Classic, with the production of these chemical infused shirts, could have a possible juggernaut to help generate sales, but there could be other possibilities that could help them reach their target gross margin of 20%. One alternative would be to not produce the new line of shirts, relying on frequent customers to help generate the extra sales to gain the extra gross margin. Another possibility would be to vertical integrate with one of the screen-pressing companies that create the logos which are later screened onto the sold shirts. By integrating, they could possibly cut unnecessary costs that would also help create higher gross margins. Lastly, another possible alternative to this problem would be to establish a brand of clothing that is positioned near the high labeled brands.

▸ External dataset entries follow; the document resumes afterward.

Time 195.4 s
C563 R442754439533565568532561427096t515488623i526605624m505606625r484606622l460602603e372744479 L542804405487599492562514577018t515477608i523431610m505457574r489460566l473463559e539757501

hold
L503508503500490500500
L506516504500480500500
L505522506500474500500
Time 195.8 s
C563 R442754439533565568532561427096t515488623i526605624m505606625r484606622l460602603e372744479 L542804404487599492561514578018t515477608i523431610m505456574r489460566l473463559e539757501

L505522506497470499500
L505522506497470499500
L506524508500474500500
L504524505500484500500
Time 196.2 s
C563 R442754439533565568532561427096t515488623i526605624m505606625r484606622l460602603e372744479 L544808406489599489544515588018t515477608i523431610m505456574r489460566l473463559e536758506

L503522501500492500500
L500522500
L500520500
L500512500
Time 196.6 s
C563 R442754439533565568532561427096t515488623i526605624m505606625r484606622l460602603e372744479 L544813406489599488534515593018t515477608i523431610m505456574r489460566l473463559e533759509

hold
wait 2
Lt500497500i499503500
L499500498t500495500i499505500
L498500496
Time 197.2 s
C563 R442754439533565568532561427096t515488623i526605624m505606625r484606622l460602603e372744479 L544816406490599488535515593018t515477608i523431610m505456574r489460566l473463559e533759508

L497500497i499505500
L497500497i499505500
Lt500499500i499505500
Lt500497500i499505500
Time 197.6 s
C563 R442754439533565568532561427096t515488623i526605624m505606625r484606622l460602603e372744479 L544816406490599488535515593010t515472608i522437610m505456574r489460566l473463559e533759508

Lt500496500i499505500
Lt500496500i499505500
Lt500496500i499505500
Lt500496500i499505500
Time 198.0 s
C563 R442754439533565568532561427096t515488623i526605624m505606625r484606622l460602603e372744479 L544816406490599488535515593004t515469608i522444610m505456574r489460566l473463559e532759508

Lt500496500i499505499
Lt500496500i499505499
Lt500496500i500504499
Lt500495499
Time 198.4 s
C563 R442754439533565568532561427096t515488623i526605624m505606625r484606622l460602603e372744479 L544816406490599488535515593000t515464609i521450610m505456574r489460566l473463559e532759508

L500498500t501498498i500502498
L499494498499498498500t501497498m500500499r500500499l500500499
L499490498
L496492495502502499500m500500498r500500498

They would have to compete with the big three companies with sales, but could possibly steal sales away from them to help establish themselves.

Classic Knitwear was set with a problem of what to do to try and earn more in their gross profits. To solve such case, it would be recommended that they continue with the production of these insect repellant shirts. With the outbreak of the West Nile virus and outdoorsmen wanting styled brands to wear, this idea would help to generate the sales need to raise the gross profits. Based on surveys, it was concluded that there was a strong desire for such a product, especially one whose clothing was made out Classic’s materials. In the end, the continuation of this line would help generate the extra gross margin they had hope to gain.